Impact of Illegal Trafficking on Wildlife

Every time a hunter traps a wild animal in the forest, it creates an interface between wildlife and people across which viruses or bacteria can pass. This effect multiplies as that animal moves along the market chain, changing hands through rural markets and often across international borders. Trade does not take place in isolation; it enables the transfer of pathogens between wild and domestic species, animals that normally would not be coming into contact. 

It was these same processes that led to the emergence of new viral strains such as SARS coronavirus that emerged from the wet markets of Guangdong, involving bats and small carnivores, and ultimately lead to over 8,000 human cases in 37 countries worldwide and the death of almost 800 people. Similar processes have contributed to the emergence of highly pathogenic H5N1 avian influenza, which has spread on an intercontinental scale, impacting food security, inducing billions of dollars of economic losses through control measures and disruption to agricultural trade, as well as the deaths of more than 300 people. 

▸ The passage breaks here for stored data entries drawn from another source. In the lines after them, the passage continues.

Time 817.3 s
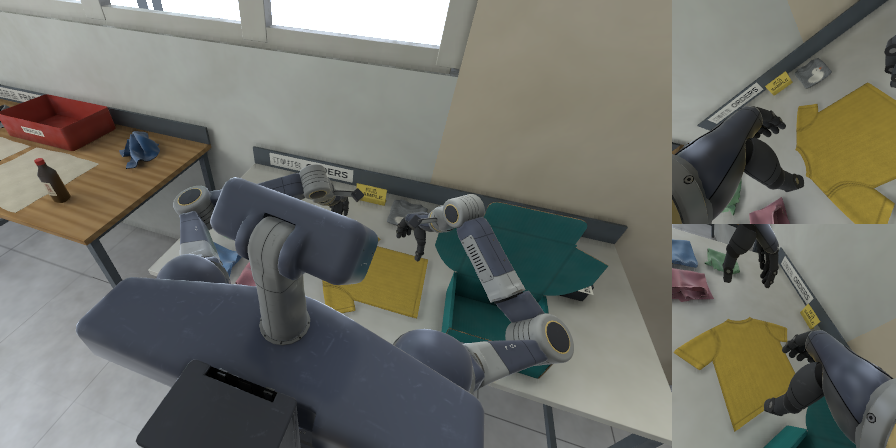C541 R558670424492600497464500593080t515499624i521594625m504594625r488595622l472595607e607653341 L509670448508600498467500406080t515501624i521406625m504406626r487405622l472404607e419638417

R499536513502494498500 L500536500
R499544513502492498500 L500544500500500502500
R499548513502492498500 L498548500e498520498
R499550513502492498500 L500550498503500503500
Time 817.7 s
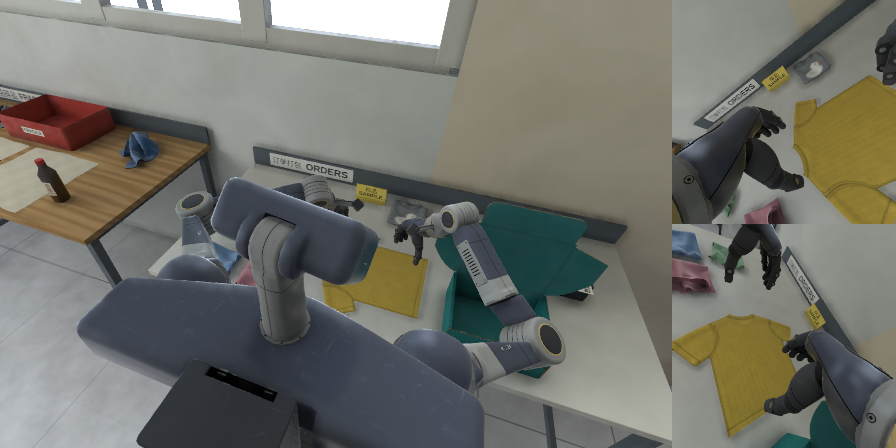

 Approximately 30 million people are currently living with and almost 2 million people die each year from HIV/AIDS in what is perhaps the largest epidemic of animal origin in human history, with the virus having originated in chimpanzees that were presumably hunted. Overall, over 70% of emerging zoonotic pathogens (i.e., pathogens from animals that affect humans) originate in wildlife populations.

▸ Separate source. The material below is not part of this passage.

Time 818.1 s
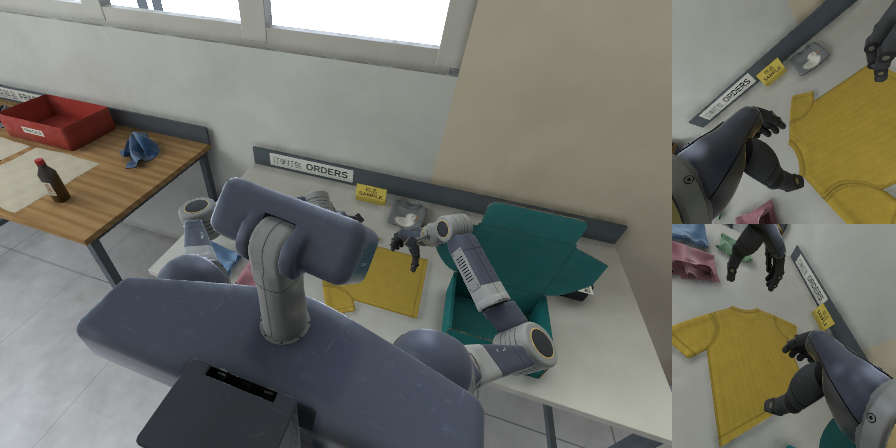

Conditions in the wildlife trade disrupt the normal ecological and evolutionary equilibria of animals and the commensal and pathogenic organisms they carry. Moving wildlife along trade/import/export routes exposes animals to a broader geographic and taxonomic range of other animals as well as humans to whom they can transmit any pathogens they carry. Essentially this links together previously fragmented populations and enhances most pathogens’ ability to spread. Furthermore, as an influx of susceptible hosts is placed into contact with an infected animal being transported along a trade route, we risk a quite dangerous scenario wherein the most virulent pathogenic strains are the ones that are transmitted first, setting off local epidemics whose impact is higher than would be expected in that pathogen’s natural habitat.

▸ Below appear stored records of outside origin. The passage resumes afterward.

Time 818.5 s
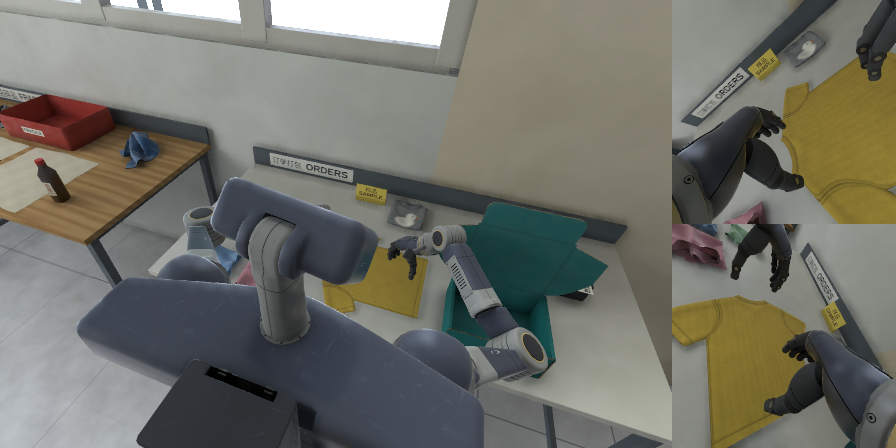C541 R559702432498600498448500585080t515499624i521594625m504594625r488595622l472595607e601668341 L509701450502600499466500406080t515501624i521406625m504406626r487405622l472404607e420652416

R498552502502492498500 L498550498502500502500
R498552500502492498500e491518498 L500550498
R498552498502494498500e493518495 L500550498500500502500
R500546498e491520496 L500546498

Human livelihoods in rural areas across the tropic forest world are closely bound to hunting of wildlife for food and income. In rural Gabon, 60% of protein comes from wild meat. Ten indigenous groups in Latin America consume an average of 59.6 g of protein per person per day from wild meat, a figure well above the required protein levels for healthy subsistence. In Sarawak, Malaysia, wild meat is eaten in 29% of all meals of indigenous peoples, and 67% of all meals of the Kelabits there, and is their main source of protein. Across the tropics, many more peoples whose cultures are in transition from a subsistence to a market economy depend on hunting as a fall-back in times of hardship. Loss of wildlife along newly-created roads to distant markets means that a vital resource is lost.

Remote forest peoples who have few or no alternatives are driven even further into poverty. Over a ten year period, as their area became more opened up by roads and outside pressures, the proportion of successful hunts of the Agta people in the Philippines declined from 63% to 16%, and the number of kills per hunt declined by 86%. The Agta went from being hunters of abundant wildlife in primary forests, to being struggling foragers with inadequate wildlife resources. Attaining solutions that allow such people to hunt sustainably, while preventing the massive loss of wildlife resources to trade, is difficult, but essential if the resource is to be conserved, and rural livelihoods maintained.